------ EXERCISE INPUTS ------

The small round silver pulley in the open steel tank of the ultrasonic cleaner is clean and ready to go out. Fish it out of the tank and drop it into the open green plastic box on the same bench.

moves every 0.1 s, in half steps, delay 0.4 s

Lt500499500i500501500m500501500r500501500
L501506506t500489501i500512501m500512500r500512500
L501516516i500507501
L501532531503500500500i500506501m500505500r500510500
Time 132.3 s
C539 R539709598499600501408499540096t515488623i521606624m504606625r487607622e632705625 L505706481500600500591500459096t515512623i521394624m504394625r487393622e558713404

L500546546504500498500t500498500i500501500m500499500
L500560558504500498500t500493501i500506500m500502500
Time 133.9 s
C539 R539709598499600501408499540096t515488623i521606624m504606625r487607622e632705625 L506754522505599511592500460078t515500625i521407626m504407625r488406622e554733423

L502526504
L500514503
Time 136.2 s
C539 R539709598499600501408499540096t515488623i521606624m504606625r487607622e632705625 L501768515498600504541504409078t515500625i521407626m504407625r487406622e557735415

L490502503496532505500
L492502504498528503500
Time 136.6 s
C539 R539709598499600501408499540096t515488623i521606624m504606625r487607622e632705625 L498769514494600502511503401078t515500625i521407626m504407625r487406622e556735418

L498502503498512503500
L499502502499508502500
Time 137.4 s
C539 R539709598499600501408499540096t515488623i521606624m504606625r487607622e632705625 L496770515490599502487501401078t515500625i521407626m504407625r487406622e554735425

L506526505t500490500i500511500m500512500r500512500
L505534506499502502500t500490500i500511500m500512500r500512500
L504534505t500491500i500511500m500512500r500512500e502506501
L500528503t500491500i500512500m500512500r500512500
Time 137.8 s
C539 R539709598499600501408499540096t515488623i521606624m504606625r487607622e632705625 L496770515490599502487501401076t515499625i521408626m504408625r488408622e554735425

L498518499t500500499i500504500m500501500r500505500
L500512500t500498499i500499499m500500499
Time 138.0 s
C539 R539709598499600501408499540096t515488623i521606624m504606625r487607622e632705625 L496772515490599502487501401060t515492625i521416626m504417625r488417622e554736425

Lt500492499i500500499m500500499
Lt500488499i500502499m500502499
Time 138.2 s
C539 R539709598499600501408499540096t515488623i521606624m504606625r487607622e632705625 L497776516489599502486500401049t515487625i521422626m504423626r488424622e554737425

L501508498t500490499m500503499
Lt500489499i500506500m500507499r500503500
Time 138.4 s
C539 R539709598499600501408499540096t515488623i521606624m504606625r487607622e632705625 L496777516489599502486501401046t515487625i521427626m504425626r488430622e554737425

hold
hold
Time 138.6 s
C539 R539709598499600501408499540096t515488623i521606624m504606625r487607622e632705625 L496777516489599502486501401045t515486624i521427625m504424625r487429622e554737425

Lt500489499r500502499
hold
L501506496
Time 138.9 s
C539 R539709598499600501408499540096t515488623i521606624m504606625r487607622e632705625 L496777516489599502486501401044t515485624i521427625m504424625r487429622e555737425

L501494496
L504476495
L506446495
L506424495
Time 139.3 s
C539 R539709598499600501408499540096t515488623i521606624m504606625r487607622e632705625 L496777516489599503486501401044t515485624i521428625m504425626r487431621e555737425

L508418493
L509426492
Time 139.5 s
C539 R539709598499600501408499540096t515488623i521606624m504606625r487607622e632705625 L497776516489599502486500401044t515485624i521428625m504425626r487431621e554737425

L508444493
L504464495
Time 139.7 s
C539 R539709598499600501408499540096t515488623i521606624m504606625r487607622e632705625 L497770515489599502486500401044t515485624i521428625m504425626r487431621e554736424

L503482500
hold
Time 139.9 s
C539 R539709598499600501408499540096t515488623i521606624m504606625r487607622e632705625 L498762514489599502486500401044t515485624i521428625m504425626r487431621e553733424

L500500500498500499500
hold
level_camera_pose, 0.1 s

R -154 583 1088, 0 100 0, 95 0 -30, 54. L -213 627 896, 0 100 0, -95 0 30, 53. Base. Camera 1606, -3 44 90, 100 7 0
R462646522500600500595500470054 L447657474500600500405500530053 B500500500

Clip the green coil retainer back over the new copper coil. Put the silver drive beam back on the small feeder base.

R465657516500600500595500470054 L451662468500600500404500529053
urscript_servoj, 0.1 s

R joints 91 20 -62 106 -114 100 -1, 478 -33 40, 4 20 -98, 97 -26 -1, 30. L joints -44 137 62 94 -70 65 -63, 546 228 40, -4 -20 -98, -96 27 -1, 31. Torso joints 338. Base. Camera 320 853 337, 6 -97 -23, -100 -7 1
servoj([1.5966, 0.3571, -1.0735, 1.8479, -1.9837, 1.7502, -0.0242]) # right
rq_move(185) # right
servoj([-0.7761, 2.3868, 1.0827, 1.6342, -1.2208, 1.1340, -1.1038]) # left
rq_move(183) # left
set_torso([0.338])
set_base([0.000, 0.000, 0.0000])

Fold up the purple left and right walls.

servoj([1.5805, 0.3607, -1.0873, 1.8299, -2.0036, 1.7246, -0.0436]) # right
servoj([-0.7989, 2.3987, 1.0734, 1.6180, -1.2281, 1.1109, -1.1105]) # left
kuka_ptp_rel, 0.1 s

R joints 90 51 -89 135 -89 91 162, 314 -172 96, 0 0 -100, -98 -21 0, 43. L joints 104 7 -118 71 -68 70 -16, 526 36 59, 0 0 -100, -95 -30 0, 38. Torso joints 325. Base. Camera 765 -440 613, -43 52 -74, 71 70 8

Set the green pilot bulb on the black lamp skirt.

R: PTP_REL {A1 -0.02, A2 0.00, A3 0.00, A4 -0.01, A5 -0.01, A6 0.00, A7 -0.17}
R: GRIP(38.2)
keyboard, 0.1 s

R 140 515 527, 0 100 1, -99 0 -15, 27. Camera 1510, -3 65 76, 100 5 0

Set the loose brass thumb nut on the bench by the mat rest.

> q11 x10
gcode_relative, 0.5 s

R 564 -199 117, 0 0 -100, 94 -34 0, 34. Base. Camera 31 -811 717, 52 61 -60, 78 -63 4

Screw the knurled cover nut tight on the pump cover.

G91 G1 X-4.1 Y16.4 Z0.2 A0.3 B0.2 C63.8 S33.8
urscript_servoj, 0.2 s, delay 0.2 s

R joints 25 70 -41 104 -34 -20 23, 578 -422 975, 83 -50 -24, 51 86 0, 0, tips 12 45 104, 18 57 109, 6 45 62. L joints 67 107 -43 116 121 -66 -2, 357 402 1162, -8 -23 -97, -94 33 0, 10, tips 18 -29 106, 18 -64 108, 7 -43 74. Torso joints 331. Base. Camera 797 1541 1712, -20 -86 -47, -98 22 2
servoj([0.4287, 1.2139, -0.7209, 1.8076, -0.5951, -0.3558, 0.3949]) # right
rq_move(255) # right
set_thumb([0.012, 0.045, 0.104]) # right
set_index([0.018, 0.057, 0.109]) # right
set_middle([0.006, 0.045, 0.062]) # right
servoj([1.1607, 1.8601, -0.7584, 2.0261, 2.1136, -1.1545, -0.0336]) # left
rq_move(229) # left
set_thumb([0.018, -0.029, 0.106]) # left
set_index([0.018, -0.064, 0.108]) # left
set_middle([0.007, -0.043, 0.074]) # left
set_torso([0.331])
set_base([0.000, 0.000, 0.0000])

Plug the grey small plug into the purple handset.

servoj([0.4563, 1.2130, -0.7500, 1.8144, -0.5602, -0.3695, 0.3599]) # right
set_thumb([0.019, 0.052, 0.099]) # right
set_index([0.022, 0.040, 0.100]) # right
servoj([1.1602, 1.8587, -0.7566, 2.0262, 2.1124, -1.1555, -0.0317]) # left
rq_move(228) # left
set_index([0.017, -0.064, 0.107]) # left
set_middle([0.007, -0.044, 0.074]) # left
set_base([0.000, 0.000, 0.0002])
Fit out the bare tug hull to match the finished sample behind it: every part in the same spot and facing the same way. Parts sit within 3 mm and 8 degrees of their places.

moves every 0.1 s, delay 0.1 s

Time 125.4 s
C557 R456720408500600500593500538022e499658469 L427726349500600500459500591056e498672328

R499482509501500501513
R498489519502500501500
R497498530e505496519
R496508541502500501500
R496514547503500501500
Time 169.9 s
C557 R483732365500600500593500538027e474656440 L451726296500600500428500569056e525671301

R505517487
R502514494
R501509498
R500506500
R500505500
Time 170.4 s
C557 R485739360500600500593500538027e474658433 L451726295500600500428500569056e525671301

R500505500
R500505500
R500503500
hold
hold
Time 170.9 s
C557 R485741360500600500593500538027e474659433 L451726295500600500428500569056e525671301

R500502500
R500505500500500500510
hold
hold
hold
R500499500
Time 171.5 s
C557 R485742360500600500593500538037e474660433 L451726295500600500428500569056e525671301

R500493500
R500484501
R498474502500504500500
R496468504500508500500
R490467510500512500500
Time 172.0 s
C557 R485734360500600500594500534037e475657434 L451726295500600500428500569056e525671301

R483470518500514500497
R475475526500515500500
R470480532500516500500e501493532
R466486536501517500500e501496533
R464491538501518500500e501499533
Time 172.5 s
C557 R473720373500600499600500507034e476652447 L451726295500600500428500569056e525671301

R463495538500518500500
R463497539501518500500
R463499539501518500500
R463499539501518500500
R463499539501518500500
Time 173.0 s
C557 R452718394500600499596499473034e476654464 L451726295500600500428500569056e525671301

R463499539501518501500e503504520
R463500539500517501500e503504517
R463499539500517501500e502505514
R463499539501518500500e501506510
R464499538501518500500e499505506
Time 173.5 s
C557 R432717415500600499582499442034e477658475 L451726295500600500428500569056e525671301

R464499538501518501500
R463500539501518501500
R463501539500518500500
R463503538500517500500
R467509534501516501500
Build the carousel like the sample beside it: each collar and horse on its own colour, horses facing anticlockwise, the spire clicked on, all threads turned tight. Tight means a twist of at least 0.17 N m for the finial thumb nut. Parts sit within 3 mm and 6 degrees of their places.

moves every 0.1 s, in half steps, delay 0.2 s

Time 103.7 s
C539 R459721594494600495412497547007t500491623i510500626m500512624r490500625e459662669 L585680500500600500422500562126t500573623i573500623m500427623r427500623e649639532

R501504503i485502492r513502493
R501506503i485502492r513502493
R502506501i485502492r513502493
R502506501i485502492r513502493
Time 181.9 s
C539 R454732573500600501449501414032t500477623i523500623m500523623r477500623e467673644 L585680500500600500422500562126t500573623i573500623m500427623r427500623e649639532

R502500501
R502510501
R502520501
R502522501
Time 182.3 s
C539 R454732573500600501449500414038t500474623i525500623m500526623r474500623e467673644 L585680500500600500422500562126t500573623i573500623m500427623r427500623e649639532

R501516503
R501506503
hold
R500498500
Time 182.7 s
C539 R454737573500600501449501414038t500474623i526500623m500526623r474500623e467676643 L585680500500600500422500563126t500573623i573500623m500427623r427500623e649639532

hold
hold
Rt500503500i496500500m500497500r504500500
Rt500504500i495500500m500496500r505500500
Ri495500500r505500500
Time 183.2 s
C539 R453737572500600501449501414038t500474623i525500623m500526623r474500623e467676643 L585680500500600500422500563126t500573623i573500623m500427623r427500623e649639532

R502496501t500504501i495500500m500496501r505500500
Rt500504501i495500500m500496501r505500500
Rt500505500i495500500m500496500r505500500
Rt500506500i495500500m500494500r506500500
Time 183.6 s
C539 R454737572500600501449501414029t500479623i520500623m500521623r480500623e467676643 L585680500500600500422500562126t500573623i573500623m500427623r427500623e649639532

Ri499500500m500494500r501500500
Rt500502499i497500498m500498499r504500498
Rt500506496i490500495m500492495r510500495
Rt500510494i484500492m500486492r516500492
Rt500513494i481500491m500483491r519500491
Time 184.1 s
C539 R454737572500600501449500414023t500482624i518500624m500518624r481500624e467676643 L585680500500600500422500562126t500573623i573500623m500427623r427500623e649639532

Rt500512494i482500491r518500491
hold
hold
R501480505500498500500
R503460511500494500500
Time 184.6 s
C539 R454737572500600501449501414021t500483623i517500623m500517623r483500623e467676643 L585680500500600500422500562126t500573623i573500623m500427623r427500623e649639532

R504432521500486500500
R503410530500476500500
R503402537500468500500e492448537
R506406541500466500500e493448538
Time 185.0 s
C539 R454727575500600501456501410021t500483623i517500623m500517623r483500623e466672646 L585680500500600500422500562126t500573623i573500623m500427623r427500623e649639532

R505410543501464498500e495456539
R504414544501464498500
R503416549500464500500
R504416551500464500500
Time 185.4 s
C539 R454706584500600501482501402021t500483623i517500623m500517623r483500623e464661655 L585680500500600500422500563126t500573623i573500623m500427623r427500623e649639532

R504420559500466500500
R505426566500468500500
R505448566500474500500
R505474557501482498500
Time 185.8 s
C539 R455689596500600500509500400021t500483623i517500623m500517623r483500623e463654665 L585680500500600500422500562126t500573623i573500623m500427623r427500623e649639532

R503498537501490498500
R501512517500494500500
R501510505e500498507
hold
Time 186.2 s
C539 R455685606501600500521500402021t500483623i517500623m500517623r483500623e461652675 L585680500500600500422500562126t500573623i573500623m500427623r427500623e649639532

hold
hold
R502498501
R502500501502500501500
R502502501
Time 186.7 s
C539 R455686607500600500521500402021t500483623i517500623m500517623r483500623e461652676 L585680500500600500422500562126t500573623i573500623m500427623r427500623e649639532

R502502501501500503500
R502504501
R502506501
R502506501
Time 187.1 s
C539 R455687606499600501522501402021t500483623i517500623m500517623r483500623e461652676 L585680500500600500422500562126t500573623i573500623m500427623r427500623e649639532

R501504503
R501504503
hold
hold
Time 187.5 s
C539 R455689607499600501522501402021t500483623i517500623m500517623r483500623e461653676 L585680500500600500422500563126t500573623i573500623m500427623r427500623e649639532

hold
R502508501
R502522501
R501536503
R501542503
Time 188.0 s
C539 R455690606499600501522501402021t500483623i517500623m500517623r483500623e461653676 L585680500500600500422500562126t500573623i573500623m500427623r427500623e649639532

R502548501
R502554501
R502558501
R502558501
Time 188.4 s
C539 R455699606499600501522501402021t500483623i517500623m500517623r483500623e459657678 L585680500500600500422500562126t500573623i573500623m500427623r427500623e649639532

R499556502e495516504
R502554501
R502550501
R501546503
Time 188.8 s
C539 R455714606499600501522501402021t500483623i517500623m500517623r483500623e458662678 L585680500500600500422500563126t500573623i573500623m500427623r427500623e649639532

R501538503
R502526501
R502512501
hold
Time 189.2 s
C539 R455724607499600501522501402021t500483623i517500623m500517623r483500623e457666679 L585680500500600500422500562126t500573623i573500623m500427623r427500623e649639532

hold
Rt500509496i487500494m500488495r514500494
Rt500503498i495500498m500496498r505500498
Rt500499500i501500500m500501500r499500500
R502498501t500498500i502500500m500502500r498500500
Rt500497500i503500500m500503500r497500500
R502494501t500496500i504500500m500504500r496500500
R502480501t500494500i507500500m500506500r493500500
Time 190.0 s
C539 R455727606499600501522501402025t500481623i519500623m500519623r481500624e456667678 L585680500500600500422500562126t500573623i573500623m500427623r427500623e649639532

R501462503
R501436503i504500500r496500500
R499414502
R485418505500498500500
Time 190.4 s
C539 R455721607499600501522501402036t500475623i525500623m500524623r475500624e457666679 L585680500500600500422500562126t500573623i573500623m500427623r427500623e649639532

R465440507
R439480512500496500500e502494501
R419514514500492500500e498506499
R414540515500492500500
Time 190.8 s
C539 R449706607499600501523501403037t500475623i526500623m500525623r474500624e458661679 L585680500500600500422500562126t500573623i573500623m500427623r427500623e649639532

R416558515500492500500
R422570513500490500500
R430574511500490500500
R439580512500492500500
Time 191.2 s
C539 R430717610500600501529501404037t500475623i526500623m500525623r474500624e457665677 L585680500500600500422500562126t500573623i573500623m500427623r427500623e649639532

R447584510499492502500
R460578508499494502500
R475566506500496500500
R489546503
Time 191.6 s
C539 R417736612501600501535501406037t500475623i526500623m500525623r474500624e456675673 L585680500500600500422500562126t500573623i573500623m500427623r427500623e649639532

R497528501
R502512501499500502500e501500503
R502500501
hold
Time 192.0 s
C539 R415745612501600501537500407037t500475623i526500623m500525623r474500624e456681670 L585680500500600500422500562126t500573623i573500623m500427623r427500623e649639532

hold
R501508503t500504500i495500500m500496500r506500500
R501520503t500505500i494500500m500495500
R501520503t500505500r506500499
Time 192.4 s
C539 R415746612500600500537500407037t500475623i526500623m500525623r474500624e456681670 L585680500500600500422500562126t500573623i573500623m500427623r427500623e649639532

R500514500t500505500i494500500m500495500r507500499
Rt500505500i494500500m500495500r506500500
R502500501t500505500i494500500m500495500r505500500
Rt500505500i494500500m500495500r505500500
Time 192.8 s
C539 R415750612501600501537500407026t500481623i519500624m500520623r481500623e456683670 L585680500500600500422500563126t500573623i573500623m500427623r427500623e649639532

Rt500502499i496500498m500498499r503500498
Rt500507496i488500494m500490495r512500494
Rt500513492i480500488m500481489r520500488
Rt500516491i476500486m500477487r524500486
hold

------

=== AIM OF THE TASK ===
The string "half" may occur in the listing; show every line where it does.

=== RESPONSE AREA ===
moves every 0.1 s, in half steps, delay 0.4 s
moves every 0.1 s, in half steps, delay 0.2 s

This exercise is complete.